S&P 500 earnings
According to the research firm Factset, the Wall Street consensus is that earnings per share for the S&P 500 index will amount to around $103 for 2012.
For this year, brokerage house equity strategists (a “top down” view) are projecting eps for the S&P of about $109. Aggregating the company earnings projections of brokerage house industry specialists (a “bottom up” view) into an overall S&P forecast yields an eps figure for the index of $113.
If Wall Street is correct about the 4Q12 earnings now in the process of being reported, the S&P has achieved about a 7% year on year eps gain in 2012. (For what it’s worth, the base case for 2012 profits I came up with in my Shaping… posts a year ago was 7.5% growth.)
Strategists are expecting a slight deceleration in eps gains for this year, penciling in a 6% growth rate. Industry analysts are more bullish (as they usually are). Their collective wisdom is that the S&P will post close to a 10% advance.
my take
In looking at the S&P, it’s important to realize than only half the index profits are sourced in the US. The other half comes, in roughly equal parts, from Europe and emerging markets.
the US: As I wrote a couple of days ago, real GDP growth in the US is probably going to be only about 2% this year. This implies nominal GDP growth of around 4%. Profit growth for publicly listed companies, which tend to be the best and the brightest, should be significantly higher. On the other hand, autos and construction, two large industries which I think will be among the better growers, have little direct stock market representation. Let’s say 5% eps growth.
the EU: Zero is probably the right figure for profit growth. If the EU continues to make progress in trying to shape a closer fiscal union, however, the € could continue to rise in value vs. the $. That would create currency gains for US firms with EU exposure.
emerging markets: Recent macroeconomic reports, as well as anecdotal evidence, suggest that emerging markets–especially those in the Pacific Basin–are beginning to reaccelerate. I think a 20% earnings gain is very easily achievable.
Adding this all up:
US: 5% profit growth, a 50% weighting = contributes 2.5% to overall S&P eps growth
Europe: no growth, 25% weighting = contributes nothing
Rest of the World: 20% profit growth, 25% weighting = contributes 5.0% to overall S&P eps growth
Total: 7.5% eps growth.
On the surface, this result–the same number as last year–may seem weird. There’s no way that the US is going to have as good a year for GDP in 2013 as it had in 2012. However, the point to note is that +7.5% doesn’t have very much to do with domestic profits. It has much more to do with an end to contractionary government economic policies in China et al, resulting in greatly improving profits from the international divisions of US-listed multinationals.
the market multiple?
During 2012, the S&P gained 13.4%, ex dividends, on a 7% increase in eps. The remaining gain of 6% or so is due to price earnings multiple expansion. In other words, despite all the “death of equities” hysteria in the financial media, investors are willing to pay a higher price today for a dollar of S&P earnings than they were a year ago.

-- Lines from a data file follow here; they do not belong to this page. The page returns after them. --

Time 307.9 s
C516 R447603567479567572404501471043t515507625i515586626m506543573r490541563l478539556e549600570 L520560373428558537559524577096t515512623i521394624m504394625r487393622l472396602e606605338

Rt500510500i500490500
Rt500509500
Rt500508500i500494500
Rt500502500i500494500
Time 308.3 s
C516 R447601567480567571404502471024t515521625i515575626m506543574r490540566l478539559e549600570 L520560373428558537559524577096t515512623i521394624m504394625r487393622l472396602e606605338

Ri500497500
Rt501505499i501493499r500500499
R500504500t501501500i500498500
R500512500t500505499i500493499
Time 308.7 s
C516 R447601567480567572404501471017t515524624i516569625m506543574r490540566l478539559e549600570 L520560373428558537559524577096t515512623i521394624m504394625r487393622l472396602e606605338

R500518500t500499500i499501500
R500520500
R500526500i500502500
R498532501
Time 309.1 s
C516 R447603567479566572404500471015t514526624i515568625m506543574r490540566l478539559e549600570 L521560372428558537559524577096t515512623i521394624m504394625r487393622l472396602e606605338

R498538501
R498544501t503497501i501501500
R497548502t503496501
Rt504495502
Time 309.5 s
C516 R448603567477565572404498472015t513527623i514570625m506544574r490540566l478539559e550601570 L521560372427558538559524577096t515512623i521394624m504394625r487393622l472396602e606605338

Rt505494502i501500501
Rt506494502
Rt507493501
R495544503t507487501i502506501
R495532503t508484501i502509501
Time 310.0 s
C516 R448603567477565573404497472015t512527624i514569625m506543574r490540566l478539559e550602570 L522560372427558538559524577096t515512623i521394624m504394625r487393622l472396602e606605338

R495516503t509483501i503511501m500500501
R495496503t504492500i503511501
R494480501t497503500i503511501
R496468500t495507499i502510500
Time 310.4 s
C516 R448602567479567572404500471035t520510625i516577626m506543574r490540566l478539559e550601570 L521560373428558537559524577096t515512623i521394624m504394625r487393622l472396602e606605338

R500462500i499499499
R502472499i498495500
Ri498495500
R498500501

Are we at the end of possible multiple expansion?
No one knows. We can say, however, that on a relative basis, the S&P is still trading much more cheaply than bonds. The traditional comparison is to look at the interest coupon on government bonds vs. the earnings yield (1 ÷ PE) of the market. The two should be roughly equal.
As I’m writing this, the 30-year Treasury is yielding 3%. The S&P has an earnings yield of 7.1%, based on 2012 eps, and 7.7%, based on 2013. The two yield figures are miles apart, a situation last seen in the US in the 1930s. If we use the 10-year, now yielding 1.9%, as our proxy for the bond market, the disparity is even greater. It’s possible that any future adjustment will occur solely through bonds becoming cheaper, with stocks never becoming more expensive. But that’s not usually the way things work in the securities world.
There’s a second argument to be made for multiple expansion. It’s that the relatively modest S&P multiple is directly related to the parlous state of economic policy coming out of the White House and Congress. That is to say, today’s stock prices already discount to some degree the future loss of national economic growth and wealth that’s now being cemented into place by the failure of both political parties to address pressing economic concerns of our international competitiveness, continuing high unemployment and continuing deficits. Were Washington to begin to address these serious structural problems, I think the stock market response would be prompt and positive. We can always dream.